Research Unit of Food Microbiology and Food Preservation, Department of Food Technology, Safety and Health, Faculty of Bioscience Engineering, Ghent University, Coupure Links 653, 9000 Ghent, Belgium.

出版信息

Food Microbiol. 2020 Jun;88:103407. doi: 10.1016/j.fm.2019.103407. Epub 2019 Dec 19.

Abstract

Most interesting antifungal compounds from sourdough fermentation are acetic acid (AA) and DL-3-phenyllactic acid (PLA). Although the role of pH on the activity of organic acids has been established long time ago, no information is available on the importance of undissociated acid (HA) expressed on the aqueous phase of bread (C, mmole/L). Mostly, concentrations (mmole/kg dough or bread, C) and pH are given side by side. The aim of this study was to show the importance of C for adequate comparison of in-vitro growth data with bread shelf-life.

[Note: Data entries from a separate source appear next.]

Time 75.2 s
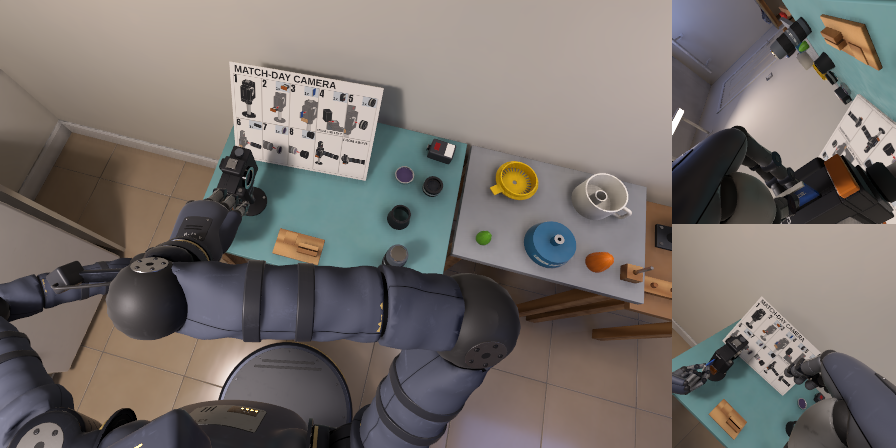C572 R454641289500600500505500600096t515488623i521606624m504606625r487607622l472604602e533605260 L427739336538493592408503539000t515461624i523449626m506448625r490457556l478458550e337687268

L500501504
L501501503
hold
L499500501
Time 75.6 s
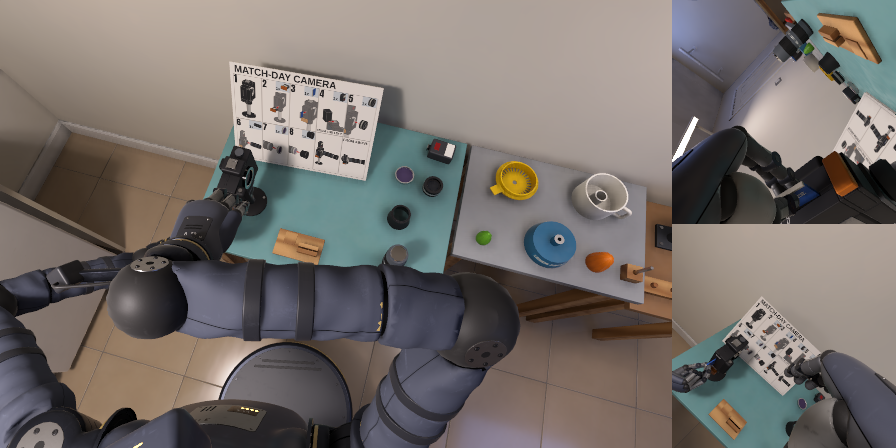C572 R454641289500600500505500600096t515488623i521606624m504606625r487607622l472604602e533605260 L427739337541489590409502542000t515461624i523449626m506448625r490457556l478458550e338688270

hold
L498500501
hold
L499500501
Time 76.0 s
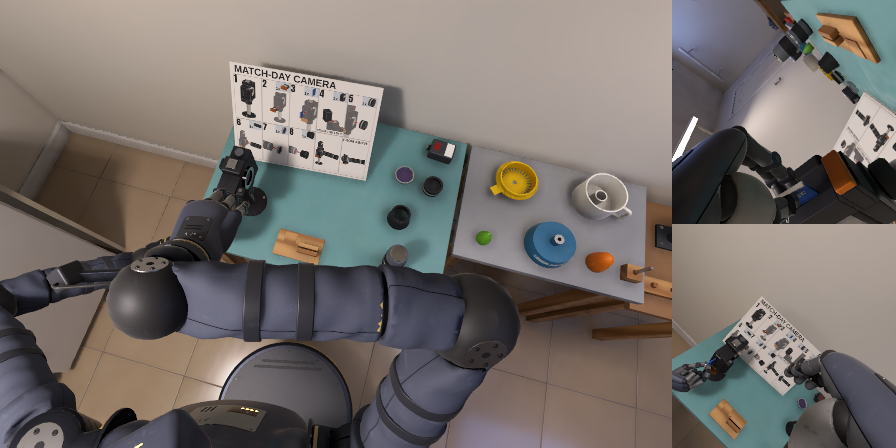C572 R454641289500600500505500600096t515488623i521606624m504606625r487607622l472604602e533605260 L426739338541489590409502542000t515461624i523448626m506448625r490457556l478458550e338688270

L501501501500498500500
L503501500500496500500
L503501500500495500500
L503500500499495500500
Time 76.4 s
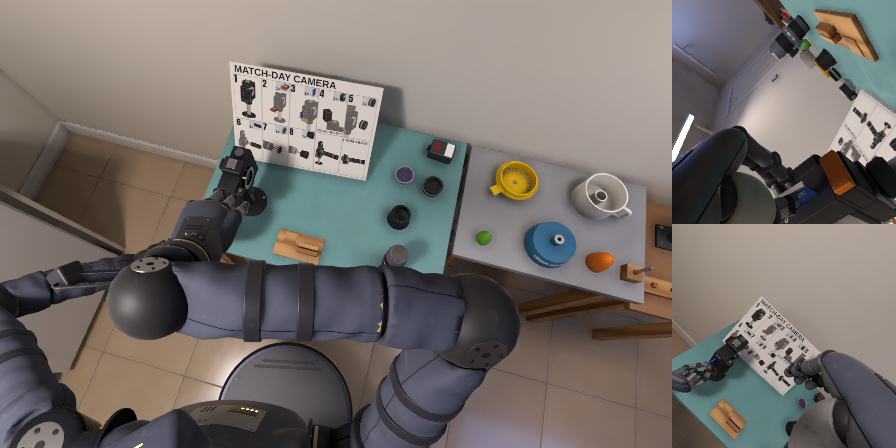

Growth of Penicillium paneum and Aspergillus niger was recorded using a micro-dilution assay with optical density measurements. Parameters such as a (0.94-0.98), pH (4.6-6.0), temperature (10-30 °C), time (0-8 days) and C (0-300 mM) were varied. Growth/no-growth models were developed and shelf-life tests of par-baked breads of 45 days at 20 °C were conducted. The modelled inhibitory concentrations of undissociated acid were comparable with the shelf-life test of bread: (PLA) 50 versus 39-84 mmol/L; (AA) 110 versus 110-169 mmol/L. This study showed the applicability of G/NG models for bread shelf-life prediction and highlighted the importance of CHA. Moreover, it was found that naturally present PLA in sourdough bread is insufficient to increase bread shelf-life.

摘要

发酵面团中最有趣的抗真菌化合物是乙酸(AA)和 DL-3-苯乳酸(PLA)。虽然很久以前就已经确定了 pH 值对有机酸活性的作用,但关于面包水相(C,毫摩尔/升)中未离解酸(HA)的重要性尚无信息。大多数情况下,会给出浓度(毫摩尔/公斤面团或面包,C)和 pH 值并排给出。本研究的目的是表明 C 的重要性,以便将体外生长数据与面包保质期进行充分比较。使用微稀释测定法结合光密度测量记录青霉(Penicillium paneum)和黑曲霉(Aspergillus niger)的生长情况。参数如 a(0.94-0.98)、pH(4.6-6.0)、温度(10-30°C)、时间(0-8 天)和 C(0-300 mM)均有变化。开发了生长/不生长模型,并进行了 45 天 20°C下预烤面包的保质期测试。未离解酸的模拟抑制浓度与面包的保质期测试相当:(PLA)50 与 39-84 mmol/L;(AA)110 与 110-169 mmol/L。这项研究表明了 G/NG 模型在预测面包保质期方面的适用性,并强调了 CHA 的重要性。此外,还发现发酵面团面包中天然存在的 PLA 不足以延长面包的保质期。